We’re so used to this kind of aural experience of cinema… Its hard to imagine a time when music in film was like the sound we heard in Rose Hobart: repetitive, looping sound disconnected from the visuals. And yet, there was a time when the technology to link sound and visuals hadn’t yet been developed – Rose Hobart looks back to this earlier period with its soundtracking. (The problem that filmmakers had in initially trying to link the two was quite a lovely conundrum in applied physics: while moving images can be stretched and compressed, sound exists in time and cannot be resized without changing its quality. See James Monaco’s ‘How To Read a Film’ 2000: 124-5). In this blog, I just want to have a look at how soundtrack has been manipulated to great effect in two very different films – King Kong and Rose Hobart.
King Kong makes the most of the audio technology available at the time. Although not the first film to showcase a soundtrack that moved with the film’s action, Max Steiner’s score certainly made an impact as a groundbreaker in this technology. In King Kong, the cinematic experience is enhanced by music which swells and falls in line with the film’s action. Sharp, angular orchestration is attached to battle scenes, while Ann Darrow has her own pretty musical motif – “Stolen Love”. King Kong‘s soundtrack confused critics on its release – it was referred to as part as the sound effects (rather than as a musical score) and described as comical and out of place: “How can there be a symphony orchestra in the heart of Africa? There should only be tom-toms”. (from http://www.scorereviews.com/reviews/review.aspx?id=450). However King Kong’s influence on the film industry cannot be denied, and its ‘comical’ attempt to match the music of an orchestra to a jungle setting paved the way for modern soundtracking standards.
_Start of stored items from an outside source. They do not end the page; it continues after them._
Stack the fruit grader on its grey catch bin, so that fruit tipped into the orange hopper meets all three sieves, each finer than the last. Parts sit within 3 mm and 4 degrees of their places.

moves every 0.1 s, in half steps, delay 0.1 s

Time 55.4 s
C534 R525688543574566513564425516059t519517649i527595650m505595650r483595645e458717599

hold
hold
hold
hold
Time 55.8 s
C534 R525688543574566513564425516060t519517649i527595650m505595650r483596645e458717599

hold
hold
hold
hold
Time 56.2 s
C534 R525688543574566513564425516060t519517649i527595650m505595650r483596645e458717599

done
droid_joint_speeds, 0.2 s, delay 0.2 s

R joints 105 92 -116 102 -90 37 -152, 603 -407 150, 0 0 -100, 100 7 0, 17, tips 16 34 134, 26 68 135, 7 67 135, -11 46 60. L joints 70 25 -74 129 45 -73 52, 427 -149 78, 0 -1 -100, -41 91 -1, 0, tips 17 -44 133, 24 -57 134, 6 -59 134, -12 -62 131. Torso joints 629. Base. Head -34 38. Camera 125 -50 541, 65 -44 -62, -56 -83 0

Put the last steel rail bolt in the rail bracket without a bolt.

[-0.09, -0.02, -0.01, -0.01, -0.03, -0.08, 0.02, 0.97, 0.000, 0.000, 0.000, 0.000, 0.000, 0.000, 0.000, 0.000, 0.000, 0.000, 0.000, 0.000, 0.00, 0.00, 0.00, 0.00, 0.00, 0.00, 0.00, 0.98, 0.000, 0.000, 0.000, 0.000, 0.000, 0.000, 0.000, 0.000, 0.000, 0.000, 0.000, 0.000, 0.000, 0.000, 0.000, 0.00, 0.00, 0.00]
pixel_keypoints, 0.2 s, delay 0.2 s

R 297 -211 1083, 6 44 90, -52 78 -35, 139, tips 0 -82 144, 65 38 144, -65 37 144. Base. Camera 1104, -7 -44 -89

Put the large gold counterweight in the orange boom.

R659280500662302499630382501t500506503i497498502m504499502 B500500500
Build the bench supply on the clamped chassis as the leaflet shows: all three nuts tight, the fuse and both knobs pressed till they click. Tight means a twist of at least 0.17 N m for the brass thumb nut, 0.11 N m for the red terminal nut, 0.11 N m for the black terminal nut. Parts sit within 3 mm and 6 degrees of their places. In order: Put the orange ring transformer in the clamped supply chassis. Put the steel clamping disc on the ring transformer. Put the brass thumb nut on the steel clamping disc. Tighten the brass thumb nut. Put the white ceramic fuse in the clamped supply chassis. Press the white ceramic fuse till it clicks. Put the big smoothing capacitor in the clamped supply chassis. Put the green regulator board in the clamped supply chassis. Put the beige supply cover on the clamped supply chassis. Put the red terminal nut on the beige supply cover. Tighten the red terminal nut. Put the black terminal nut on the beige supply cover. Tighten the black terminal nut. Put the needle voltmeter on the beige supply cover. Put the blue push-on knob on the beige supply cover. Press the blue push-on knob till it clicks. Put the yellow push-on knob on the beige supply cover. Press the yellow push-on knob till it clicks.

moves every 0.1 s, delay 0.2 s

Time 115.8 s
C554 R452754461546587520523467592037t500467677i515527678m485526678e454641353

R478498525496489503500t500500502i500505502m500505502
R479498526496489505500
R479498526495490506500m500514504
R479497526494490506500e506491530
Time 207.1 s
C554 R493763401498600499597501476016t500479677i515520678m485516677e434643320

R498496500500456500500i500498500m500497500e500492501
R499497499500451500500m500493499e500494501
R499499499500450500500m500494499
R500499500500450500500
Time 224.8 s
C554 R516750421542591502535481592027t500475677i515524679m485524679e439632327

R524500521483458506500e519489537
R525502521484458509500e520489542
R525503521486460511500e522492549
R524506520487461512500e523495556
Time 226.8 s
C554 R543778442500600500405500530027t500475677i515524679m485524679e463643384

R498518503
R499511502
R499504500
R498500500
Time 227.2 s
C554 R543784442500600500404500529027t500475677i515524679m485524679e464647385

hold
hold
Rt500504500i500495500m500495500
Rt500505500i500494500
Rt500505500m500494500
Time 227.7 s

It would have been an amazing experience, entering a cinema and for the first time experiencing a really multidimensional film, where the soundtrack itself prompts an emotional response, rather than being just background noise. The soundtrack in King Kong adds another layer to the experience and encourages that fantastic sense of escapism that the cinema experience is really all about. And, in the height of the Depression, escapism would have been a welcome occurrence.
In stark contrast to King Kong’s orchestration, the soundtrack of Rose Hobart comes across as an oddity to a 21st century audience. It’s interesting that Rose Hobart too was made in a period when the technology WAS available to link imagery to music, but has been purposefully stripped of East of Borneo’s original soundtrack. The powerful directorial choice to disconnect the soundtrack from the visuals is as effective in creating atmosphere as the very different King Kong soundtrack. The looping music serves to highlight the sense we get from the visuals that Hobart is held in a kind of bubble, shuffling backwards and forwards within the frame of the camera’s vision, looking out of the visible scene and, from a different angle looking back in upon herself.
Which makes me wonder, what would film buffs in the period have thought of Rose Hobart’s soundtrack? Would the experience have been as strange and dislocating for them as it was for me? Or would it have been a familiar echo from a not so distant filmic past?
2 comments:
I definitely think viewers of Rose Hobart back in the 30s would have felt the same we did. As you said, they were already getting used to decent music with film- and this was a complete throwaway to that idea. Well maybe "the same" is a bit of an exaggeration, but at the very least, they would have found it random and/or sloppy: which was no doubt the intention.
Yes, I agree! I thought the music for Rose Hobart was terrible! Instead of adding to the experience it took something away from it...On the otherhand it definitely contributed to the feeling of the surreal when watching it!